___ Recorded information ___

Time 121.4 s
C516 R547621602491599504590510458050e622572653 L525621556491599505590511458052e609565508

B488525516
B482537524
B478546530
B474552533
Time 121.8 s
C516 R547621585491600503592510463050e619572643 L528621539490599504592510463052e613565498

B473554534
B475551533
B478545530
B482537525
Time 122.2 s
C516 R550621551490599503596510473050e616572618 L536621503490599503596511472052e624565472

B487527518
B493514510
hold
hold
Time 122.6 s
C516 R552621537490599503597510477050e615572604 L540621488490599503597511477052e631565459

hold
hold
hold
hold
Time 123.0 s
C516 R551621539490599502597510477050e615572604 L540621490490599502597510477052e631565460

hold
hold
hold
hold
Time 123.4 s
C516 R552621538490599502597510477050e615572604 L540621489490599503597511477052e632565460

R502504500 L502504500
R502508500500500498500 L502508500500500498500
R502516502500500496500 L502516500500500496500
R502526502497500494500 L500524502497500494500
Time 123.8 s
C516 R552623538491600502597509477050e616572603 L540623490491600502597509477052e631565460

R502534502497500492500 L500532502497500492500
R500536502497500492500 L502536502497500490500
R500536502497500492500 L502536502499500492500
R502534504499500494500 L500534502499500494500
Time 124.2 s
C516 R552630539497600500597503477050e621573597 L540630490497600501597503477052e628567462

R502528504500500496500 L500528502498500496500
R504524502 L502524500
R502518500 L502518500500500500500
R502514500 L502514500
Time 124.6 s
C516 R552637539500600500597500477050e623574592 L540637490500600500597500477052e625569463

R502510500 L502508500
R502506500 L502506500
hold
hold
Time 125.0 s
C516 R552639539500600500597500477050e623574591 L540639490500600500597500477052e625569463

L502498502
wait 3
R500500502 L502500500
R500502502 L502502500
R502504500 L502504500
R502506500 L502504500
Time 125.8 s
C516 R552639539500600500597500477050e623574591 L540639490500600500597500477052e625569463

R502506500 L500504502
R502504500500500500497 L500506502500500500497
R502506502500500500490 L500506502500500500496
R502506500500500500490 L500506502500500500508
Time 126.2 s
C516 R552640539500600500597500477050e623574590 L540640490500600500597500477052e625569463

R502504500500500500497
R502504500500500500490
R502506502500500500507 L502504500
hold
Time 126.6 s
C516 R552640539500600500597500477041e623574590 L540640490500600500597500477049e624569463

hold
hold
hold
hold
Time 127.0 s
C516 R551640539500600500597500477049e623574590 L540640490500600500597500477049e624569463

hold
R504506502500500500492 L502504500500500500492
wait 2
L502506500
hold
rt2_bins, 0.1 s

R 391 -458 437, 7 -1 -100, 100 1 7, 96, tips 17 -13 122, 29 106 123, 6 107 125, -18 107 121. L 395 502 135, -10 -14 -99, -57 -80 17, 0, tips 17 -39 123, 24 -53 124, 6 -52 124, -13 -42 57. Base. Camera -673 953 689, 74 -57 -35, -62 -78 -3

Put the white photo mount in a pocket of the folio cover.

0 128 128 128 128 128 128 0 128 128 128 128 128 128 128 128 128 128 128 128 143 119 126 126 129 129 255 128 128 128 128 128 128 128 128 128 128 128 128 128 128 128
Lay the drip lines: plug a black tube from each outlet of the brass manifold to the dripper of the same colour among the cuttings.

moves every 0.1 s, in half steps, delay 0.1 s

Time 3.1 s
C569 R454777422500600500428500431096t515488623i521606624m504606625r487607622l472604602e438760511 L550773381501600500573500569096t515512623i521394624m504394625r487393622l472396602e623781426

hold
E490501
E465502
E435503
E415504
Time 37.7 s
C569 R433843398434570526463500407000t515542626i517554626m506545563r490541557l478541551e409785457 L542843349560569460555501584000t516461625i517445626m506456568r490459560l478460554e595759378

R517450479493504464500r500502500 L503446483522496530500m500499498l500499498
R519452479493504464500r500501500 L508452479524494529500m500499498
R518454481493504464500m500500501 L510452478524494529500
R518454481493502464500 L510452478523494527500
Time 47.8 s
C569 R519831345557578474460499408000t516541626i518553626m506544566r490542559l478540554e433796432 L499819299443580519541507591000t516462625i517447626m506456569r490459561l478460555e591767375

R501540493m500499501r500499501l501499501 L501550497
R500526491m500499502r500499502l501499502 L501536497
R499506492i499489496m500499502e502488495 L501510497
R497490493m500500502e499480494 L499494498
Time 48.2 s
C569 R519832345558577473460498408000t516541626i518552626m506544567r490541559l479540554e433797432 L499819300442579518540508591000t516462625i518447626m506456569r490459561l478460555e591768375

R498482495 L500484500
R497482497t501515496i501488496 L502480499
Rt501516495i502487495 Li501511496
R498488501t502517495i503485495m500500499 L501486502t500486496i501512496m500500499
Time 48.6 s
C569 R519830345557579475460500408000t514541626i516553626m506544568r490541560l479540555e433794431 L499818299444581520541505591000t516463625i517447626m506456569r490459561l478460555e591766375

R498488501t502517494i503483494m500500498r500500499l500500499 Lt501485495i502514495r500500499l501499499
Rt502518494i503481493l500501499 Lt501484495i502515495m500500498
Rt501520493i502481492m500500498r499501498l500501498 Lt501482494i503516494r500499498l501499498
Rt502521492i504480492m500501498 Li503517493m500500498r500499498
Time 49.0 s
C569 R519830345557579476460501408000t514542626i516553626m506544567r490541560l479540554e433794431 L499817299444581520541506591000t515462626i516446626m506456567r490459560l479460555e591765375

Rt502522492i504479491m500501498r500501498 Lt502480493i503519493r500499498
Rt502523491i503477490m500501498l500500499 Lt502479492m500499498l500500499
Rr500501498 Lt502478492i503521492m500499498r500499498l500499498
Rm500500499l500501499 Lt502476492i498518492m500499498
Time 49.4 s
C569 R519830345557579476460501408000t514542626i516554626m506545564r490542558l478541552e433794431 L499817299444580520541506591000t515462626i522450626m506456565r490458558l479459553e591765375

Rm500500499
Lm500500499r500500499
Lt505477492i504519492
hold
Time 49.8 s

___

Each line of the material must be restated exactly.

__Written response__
Time 121.4 s
C516 R547621602491599504590510458050e622572653 L525621556491599505590511458052e609565508

B488525516
B482537524
B478546530
B474552533
Time 121.8 s
C516 R547621585491600503592510463050e619572643 L528621539490599504592510463052e613565498

B473554534
B475551533
B478545530
B482537525
Time 122.2 s
C516 R550621551490599503596510473050e616572618 L536621503490599503596511472052e624565472

B487527518
B493514510
hold
hold
Time 122.6 s
C516 R552621537490599503597510477050e615572604 L540621488490599503597511477052e631565459

hold
hold
hold
hold
Time 123.0 s
C516 R551621539490599502597510477050e615572604 L540621490490599502597510477052e631565460

hold
hold
hold
hold
Time 123.4 s
C516 R552621538490599502597510477050e615572604 L540621489490599503597511477052e632565460

R502504500 L502504500
R502508500500500498500 L502508500500500498500
R502516502500500496500 L502516500500500496500
R502526502497500494500 L500524502497500494500
Time 123.8 s
C516 R552623538491600502597509477050e616572603 L540623490491600502597509477052e631565460

R502534502497500492500 L500532502497500492500
R500536502497500492500 L502536502497500490500
R500536502497500492500 L502536502499500492500
R502534504499500494500 L500534502499500494500
Time 124.2 s
C516 R552630539497600500597503477050e621573597 L540630490497600501597503477052e628567462

R502528504500500496500 L500528502498500496500
R504524502 L502524500
R502518500 L502518500500500500500
R502514500 L502514500
Time 124.6 s
C516 R552637539500600500597500477050e623574592 L540637490500600500597500477052e625569463

R502510500 L502508500
R502506500 L502506500
hold
hold
Time 125.0 s
C516 R552639539500600500597500477050e623574591 L540639490500600500597500477052e625569463

L502498502
wait 3
R500500502 L502500500
R500502502 L502502500
R502504500 L502504500
R502506500 L502504500
Time 125.8 s
C516 R552639539500600500597500477050e623574591 L540639490500600500597500477052e625569463

R502506500 L500504502
R502504500500500500497 L500506502500500500497
R502506502500500500490 L500506502500500500496
R502506500500500500490 L500506502500500500508
Time 126.2 s
C516 R552640539500600500597500477050e623574590 L540640490500600500597500477052e625569463

R502504500500500500497
R502504500500500500490
R502506502500500500507 L502504500
hold
Time 126.6 s
C516 R552640539500600500597500477041e623574590 L540640490500600500597500477049e624569463

hold
hold
hold
hold
Time 127.0 s
C516 R551640539500600500597500477049e623574590 L540640490500600500597500477049e624569463

hold
R504506502500500500492 L502504500500500500492
wait 2
L502506500
hold
rt2_bins, 0.1 s

R 391 -458 437, 7 -1 -100, 100 1 7, 96, tips 17 -13 122, 29 106 123, 6 107 125, -18 107 121. L 395 502 135, -10 -14 -99, -57 -80 17, 0, tips 17 -39 123, 24 -53 124, 6 -52 124, -13 -42 57. Base. Camera -673 953 689, 74 -57 -35, -62 -78 -3

Put the white photo mount in a pocket of the folio cover.

0 128 128 128 128 128 128 0 128 128 128 128 128 128 128 128 128 128 128 128 143 119 126 126 129 129 255 128 128 128 128 128 128 128 128 128 128 128 128 128 128 128
Lay the drip lines: plug a black tube from each outlet of the brass manifold to the dripper of the same colour among the cuttings.

moves every 0.1 s, in half steps, delay 0.1 s

Time 3.1 s
C569 R454777422500600500428500431096t515488623i521606624m504606625r487607622l472604602e438760511 L550773381501600500573500569096t515512623i521394624m504394625r487393622l472396602e623781426

hold
E490501
E465502
E435503
E415504
Time 37.7 s
C569 R433843398434570526463500407000t515542626i517554626m506545563r490541557l478541551e409785457 L542843349560569460555501584000t516461625i517445626m506456568r490459560l478460554e595759378

R517450479493504464500r500502500 L503446483522496530500m500499498l500499498
R519452479493504464500r500501500 L508452479524494529500m500499498
R518454481493504464500m500500501 L510452478524494529500
R518454481493502464500 L510452478523494527500
Time 47.8 s
C569 R519831345557578474460499408000t516541626i518553626m506544566r490542559l478540554e433796432 L499819299443580519541507591000t516462625i517447626m506456569r490459561l478460555e591767375

R501540493m500499501r500499501l501499501 L501550497
R500526491m500499502r500499502l501499502 L501536497
R499506492i499489496m500499502e502488495 L501510497
R497490493m500500502e499480494 L499494498
Time 48.2 s
C569 R519832345558577473460498408000t516541626i518552626m506544567r490541559l479540554e433797432 L499819300442579518540508591000t516462625i518447626m506456569r490459561l478460555e591768375

R498482495 L500484500
R497482497t501515496i501488496 L502480499
Rt501516495i502487495 Li501511496
R498488501t502517495i503485495m500500499 L501486502t500486496i501512496m500500499
Time 48.6 s
C569 R519830345557579475460500408000t514541626i516553626m506544568r490541560l479540555e433794431 L499818299444581520541505591000t516463625i517447626m506456569r490459561l478460555e591766375

R498488501t502517494i503483494m500500498r500500499l500500499 Lt501485495i502514495r500500499l501499499
Rt502518494i503481493l500501499 Lt501484495i502515495m500500498
Rt501520493i502481492m500500498r499501498l500501498 Lt501482494i503516494r500499498l501499498
Rt502521492i504480492m500501498 Li503517493m500500498r500499498
Time 49.0 s
C569 R519830345557579476460501408000t514542626i516553626m506544567r490541560l479540554e433794431 L499817299444581520541506591000t515462626i516446626m506456567r490459560l479460555e591765375

Rt502522492i504479491m500501498r500501498 Lt502480493i503519493r500499498
Rt502523491i503477490m500501498l500500499 Lt502479492m500499498l500500499
Rr500501498 Lt502478492i503521492m500499498r500499498l500499498
Rm500500499l500501499 Lt502476492i498518492m500499498
Time 49.4 s
C569 R519830345557579476460501408000t514542626i516554626m506545564r490542558l478541552e433794431 L499817299444580520541506591000t515462626i522450626m506456565r490458558l479459553e591765375

Rm500500499
Lm500500499r500500499
Lt505477492i504519492
hold
Time 49.8 s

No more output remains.